01The Day My Server Died

Last March, the SSD in my primary server failed without warning. No SMART errors, no degraded performance — it just stopped responding during a routine docker compose pull. One moment I had 22 running services, the next I had a blinking cursor and a drive that wouldn't mount. I had backups. What I didn't have was a tested recovery plan. I knew my data was on Backblaze B2, but I hadn't documented the exact steps to go from "bare metal" to "all services running." It took me 14 hours to fully recover — finding credentials, remembering configuration decisions, figuring out which backup to restore first. After that experience, I built a proper disaster recovery plan. The second time I tested it (deliberately, on a fresh VPS), full recovery took 2 hours and 15 minutes. Most of that was download time. Two concepts frame everything in disaster recovery: RTO (Recovery Time Objective) — how long can you afford to be down? And RPO (Recovery Point Objective) — how much data can you afford to lose? For my self-hosted stack, I target 4-hour RTO and 24-hour RPO. My backups run daily, and I can rebuild from scratch in under 4 hours.

02Three Layers of Backup

I use three backup layers, each protecting against different failure modes: Layer 1: Docker volume snapshots. These are fast, local backups that protect against application errors, accidental deletions, and bad updates.

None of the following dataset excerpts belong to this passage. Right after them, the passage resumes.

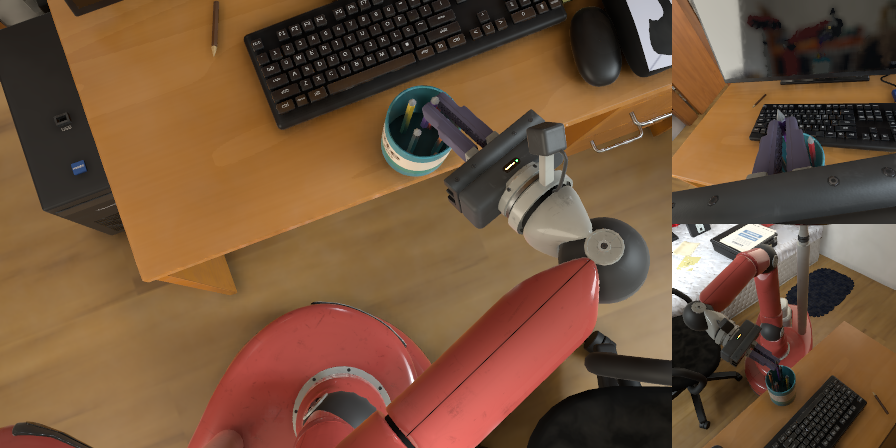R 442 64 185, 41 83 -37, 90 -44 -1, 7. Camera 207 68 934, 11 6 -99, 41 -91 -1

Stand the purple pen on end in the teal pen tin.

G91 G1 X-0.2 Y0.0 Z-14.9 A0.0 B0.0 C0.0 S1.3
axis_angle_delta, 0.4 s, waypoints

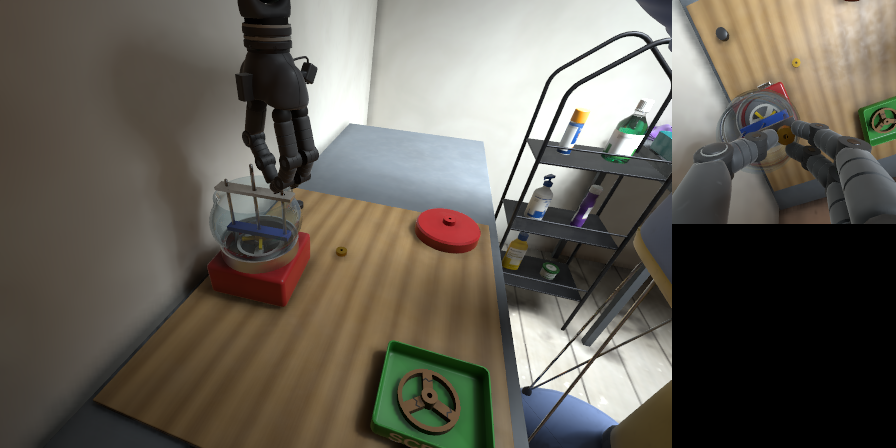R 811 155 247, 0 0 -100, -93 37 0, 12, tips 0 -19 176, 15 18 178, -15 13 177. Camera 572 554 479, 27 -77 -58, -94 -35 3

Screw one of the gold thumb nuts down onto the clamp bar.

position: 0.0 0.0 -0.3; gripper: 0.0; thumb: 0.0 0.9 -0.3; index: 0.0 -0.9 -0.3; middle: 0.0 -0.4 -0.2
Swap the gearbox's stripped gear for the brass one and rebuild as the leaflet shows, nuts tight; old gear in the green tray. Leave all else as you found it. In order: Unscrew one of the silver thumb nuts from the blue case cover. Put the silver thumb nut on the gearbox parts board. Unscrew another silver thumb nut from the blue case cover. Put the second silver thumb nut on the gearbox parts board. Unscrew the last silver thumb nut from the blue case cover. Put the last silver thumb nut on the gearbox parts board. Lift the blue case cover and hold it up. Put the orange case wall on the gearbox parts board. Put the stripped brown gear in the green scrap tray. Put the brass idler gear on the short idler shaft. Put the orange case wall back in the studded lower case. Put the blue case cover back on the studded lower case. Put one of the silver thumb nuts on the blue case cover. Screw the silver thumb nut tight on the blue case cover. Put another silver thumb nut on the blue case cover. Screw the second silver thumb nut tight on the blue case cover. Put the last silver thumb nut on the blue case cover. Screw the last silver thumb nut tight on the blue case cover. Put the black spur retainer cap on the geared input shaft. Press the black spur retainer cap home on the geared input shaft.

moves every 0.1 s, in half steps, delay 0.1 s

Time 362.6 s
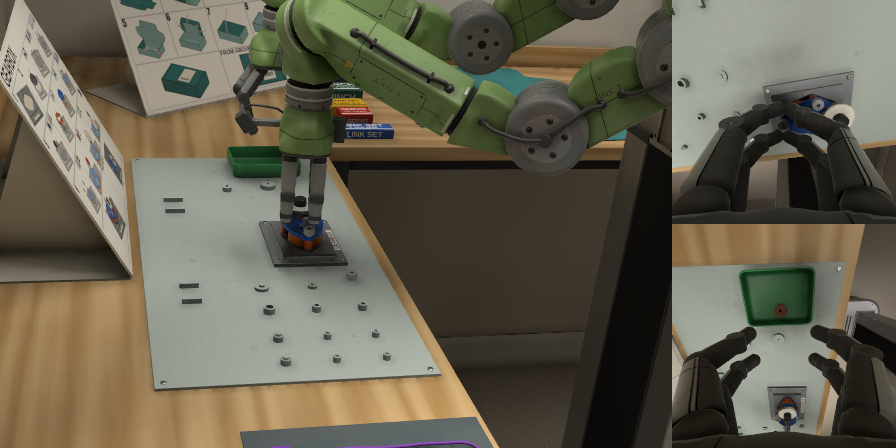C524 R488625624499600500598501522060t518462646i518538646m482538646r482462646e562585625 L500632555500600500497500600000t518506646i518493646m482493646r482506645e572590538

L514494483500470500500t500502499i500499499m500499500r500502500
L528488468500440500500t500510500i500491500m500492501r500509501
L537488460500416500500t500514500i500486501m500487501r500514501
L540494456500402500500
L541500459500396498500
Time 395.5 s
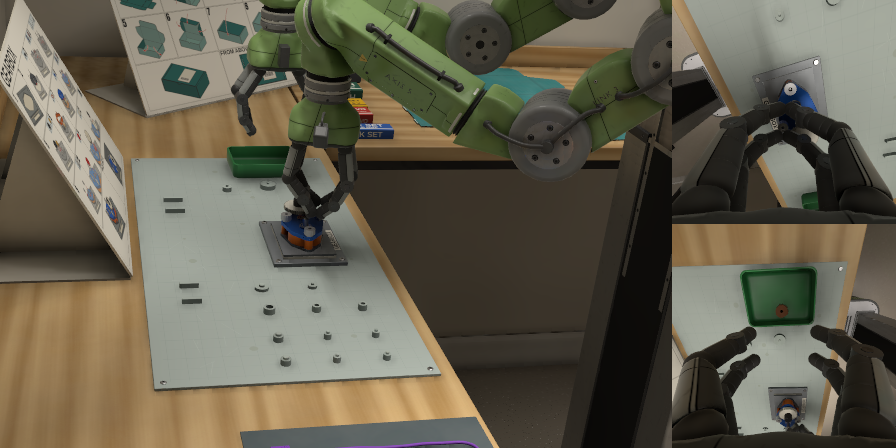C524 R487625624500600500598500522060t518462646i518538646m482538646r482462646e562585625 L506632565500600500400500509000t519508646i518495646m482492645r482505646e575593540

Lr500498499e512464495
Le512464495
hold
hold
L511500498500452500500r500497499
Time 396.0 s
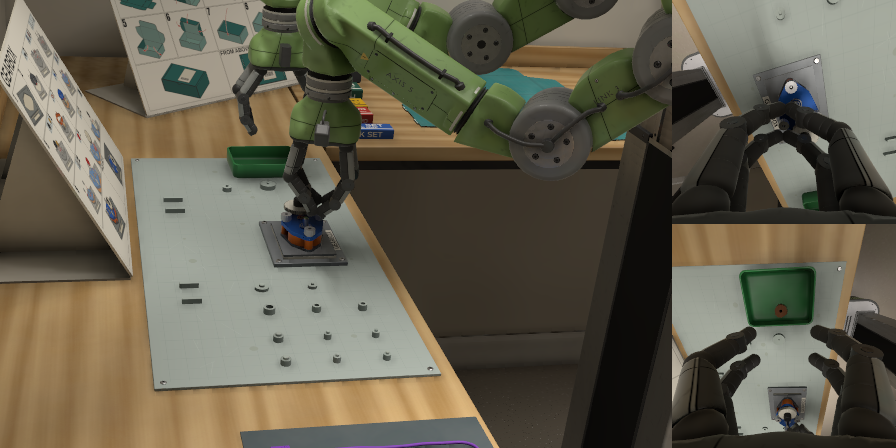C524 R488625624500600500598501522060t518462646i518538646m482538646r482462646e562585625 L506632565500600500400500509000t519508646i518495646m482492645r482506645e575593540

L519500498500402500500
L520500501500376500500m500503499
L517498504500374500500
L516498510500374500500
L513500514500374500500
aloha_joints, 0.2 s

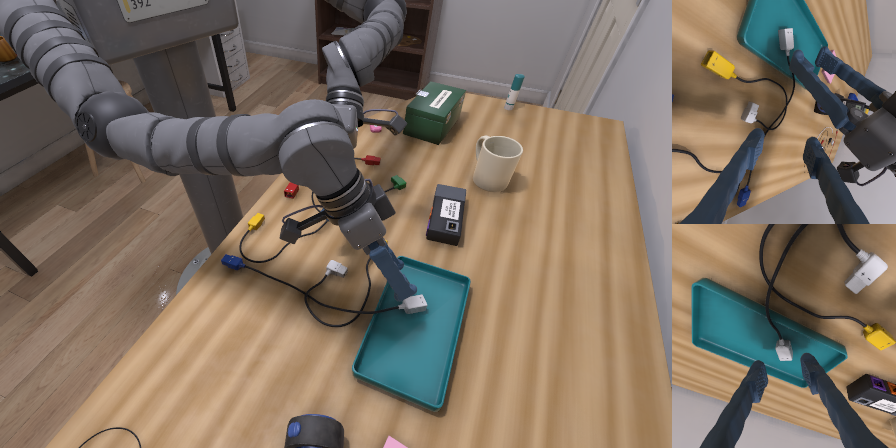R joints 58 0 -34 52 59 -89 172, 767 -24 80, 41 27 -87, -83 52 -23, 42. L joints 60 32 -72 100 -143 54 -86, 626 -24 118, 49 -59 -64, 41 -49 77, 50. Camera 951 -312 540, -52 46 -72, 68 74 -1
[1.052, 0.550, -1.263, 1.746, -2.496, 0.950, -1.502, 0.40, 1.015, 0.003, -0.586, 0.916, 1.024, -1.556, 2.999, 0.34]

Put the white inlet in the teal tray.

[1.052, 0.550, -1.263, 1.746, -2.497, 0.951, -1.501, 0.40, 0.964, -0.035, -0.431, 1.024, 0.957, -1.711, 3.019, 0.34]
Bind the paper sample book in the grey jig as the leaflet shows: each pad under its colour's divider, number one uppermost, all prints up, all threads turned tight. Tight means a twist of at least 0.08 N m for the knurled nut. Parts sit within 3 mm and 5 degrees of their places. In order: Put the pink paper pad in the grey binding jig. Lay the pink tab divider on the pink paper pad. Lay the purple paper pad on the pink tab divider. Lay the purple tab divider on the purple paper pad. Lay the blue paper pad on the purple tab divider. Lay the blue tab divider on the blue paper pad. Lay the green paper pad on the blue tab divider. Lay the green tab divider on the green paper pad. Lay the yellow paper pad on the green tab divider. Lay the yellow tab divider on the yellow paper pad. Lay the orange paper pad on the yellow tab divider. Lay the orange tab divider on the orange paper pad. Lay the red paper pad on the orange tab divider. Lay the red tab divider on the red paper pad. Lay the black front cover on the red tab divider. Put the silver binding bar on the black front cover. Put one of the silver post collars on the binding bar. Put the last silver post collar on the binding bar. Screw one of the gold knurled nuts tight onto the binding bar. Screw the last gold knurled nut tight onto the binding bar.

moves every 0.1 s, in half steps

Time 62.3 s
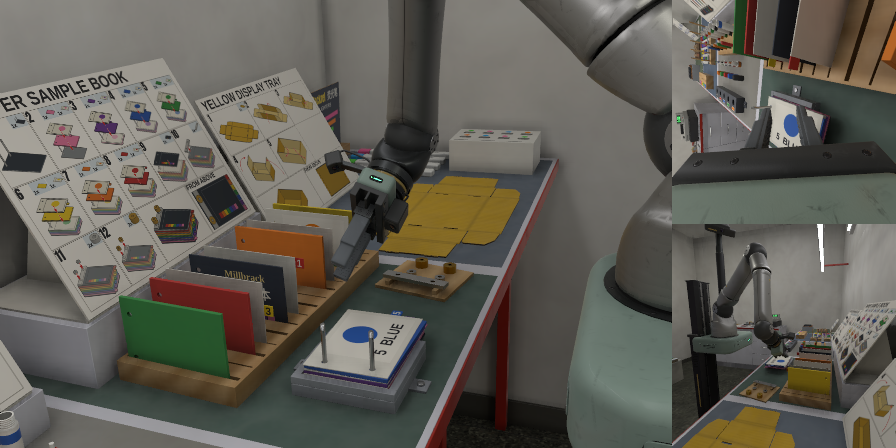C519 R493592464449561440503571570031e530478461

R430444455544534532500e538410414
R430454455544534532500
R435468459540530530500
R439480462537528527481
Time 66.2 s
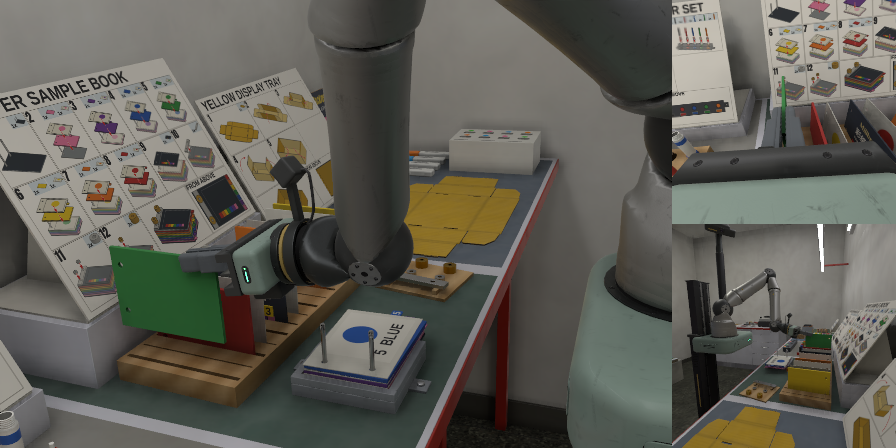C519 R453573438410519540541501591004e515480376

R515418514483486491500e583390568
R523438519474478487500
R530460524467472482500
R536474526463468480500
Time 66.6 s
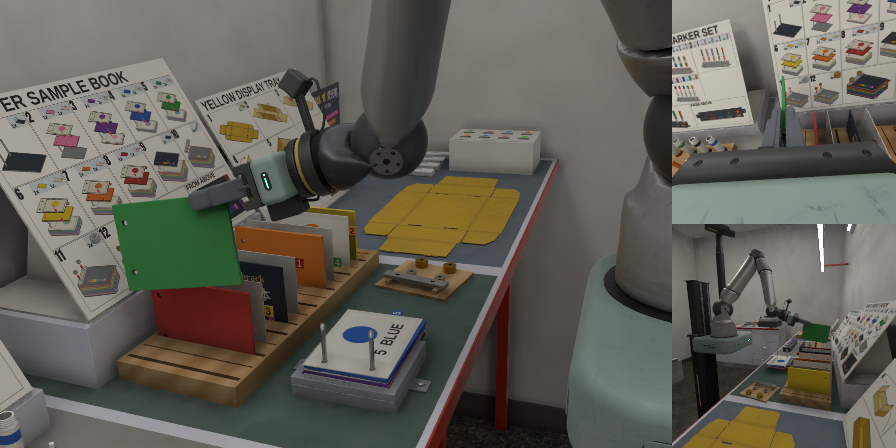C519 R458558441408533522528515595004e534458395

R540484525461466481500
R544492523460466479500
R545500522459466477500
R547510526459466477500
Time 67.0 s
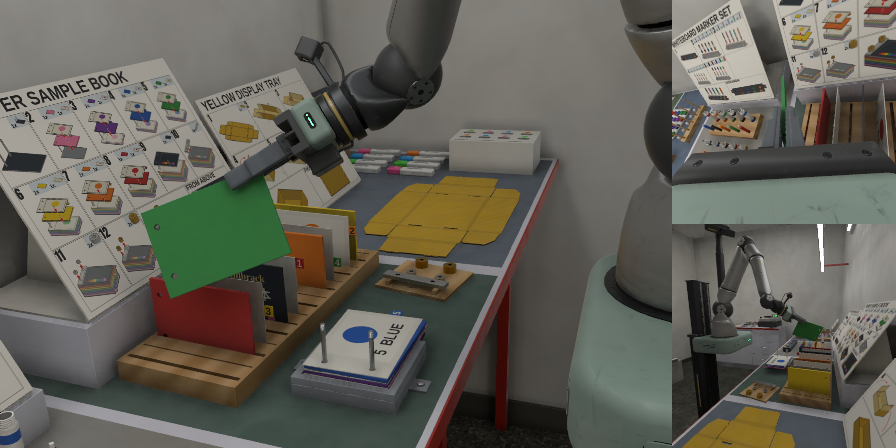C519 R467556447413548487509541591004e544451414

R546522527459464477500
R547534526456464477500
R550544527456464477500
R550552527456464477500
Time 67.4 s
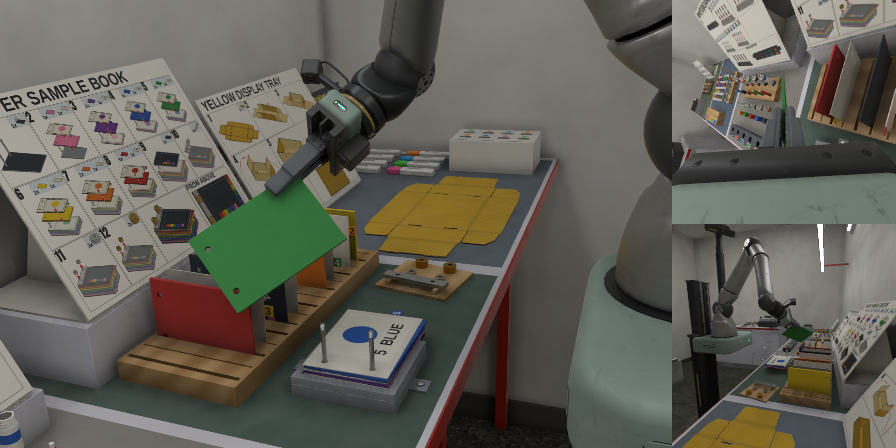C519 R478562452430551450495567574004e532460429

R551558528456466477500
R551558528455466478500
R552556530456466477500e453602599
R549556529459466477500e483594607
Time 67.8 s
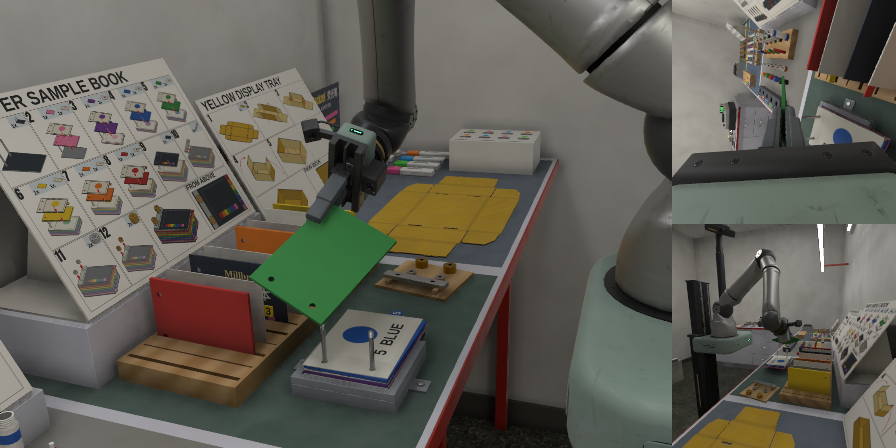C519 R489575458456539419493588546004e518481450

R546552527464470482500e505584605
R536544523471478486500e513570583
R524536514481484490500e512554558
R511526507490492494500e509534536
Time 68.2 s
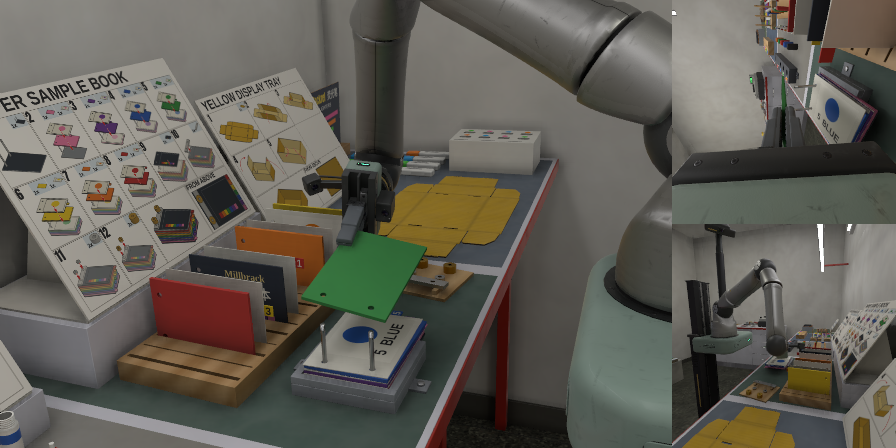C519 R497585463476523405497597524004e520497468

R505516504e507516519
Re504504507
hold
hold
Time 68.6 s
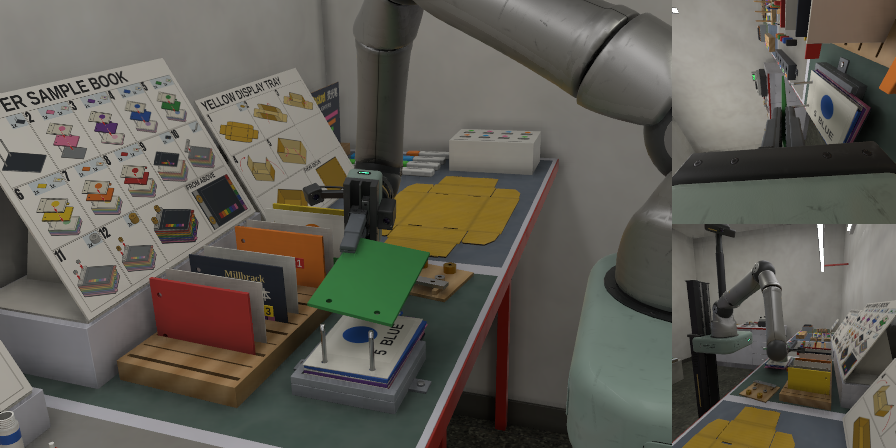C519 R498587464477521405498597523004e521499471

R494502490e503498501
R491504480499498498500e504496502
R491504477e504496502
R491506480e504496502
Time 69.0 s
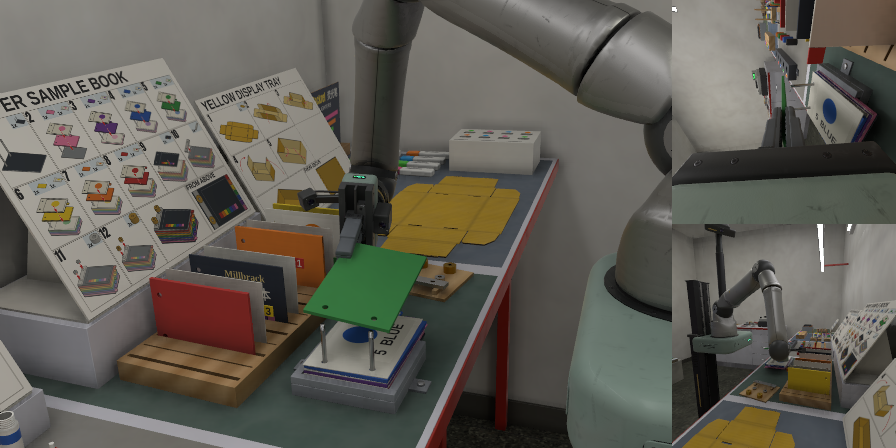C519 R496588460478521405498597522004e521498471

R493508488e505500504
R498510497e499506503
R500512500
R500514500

I run them every 6 hours and keep 7 days of snapshots. Recovery from a volume snapshot takes seconds. Layer 2: Off-site encrypted backups with restic to Backblaze B2. These protect against hardware failure, ransomware, and physical disasters. I run them daily and keep 30 daily, 12 monthly, and 2 yearly snapshots. Recovery requires downloading from B2, so it's slower but survives total server loss. Layer 3: Infrastructure as code. My docker-compose.yml files, .env templates, and configuration files are in a private Git repository. This isn't data backup — it's the knowledge of how my infrastructure is built. If I lose everything, I can clone the repo and have a blueprint for rebuilding.

[backup.sh]

1#!/bin/bash
2# backup.sh — Daily backup script
3set -euo pipefail
4
5BACKUP_DIR="/opt/backups"
6TIMESTAMP=$(date +%Y%m%d-%H%M%S)
7RESTIC_REPO="b2:my-bucket:server-backups"
8
9echo "=== Starting backup at $TIMESTAMP ==="
10
11# Layer 1: Volume snapshots
12echo "Creating volume snapshots..."
13for volume in $(docker volume ls -q); do
14  docker run --rm     -v "$volume:/source:ro"     -v "$BACKUP_DIR/volumes:/backup"     alpine tar czf "/backup/${volume}-${TIMESTAMP}.tar.gz" -C /source .
15done
16
17# Cleanup old snapshots (keep 7 days)
18find "$BACKUP_DIR/volumes" -name "*.tar.gz" -mtime +7 -delete
19
20# Layer 2: Off-site with restic
21echo "Running restic backup..."
22restic -r "$RESTIC_REPO" backup   "$BACKUP_DIR/volumes"   /opt/docker   --exclude="*.log"   --tag "daily"
23
24# Prune old backups
25restic -r "$RESTIC_REPO" forget   --keep-daily 30   --keep-monthly 12   --keep-yearly 2   --prune
26
27echo "=== Backup completed ==="

restic vs rclone: Use restic for backup (it handles deduplication, encryption, and retention policies). Use rclone for syncing (mirroring a folder to cloud storage). They solve different problems. I use restic for backups and rclone to sync my Paperless export folder to Google Drive as an additional copy.

03Testing Your Restores

An untested backup is not a backup — it's a hope. I learned this the hard way when my first recovery attempt failed because a restic snapshot was corrupted and I hadn't run restic check in months. Now I test restores monthly. The process is simple: spin up a cheap VPS ($5/month DigitalOcean droplet), run the recovery script, verify services start and data is intact, then destroy the VPS. Total cost per test: about $0.05 and 30 minutes of my time.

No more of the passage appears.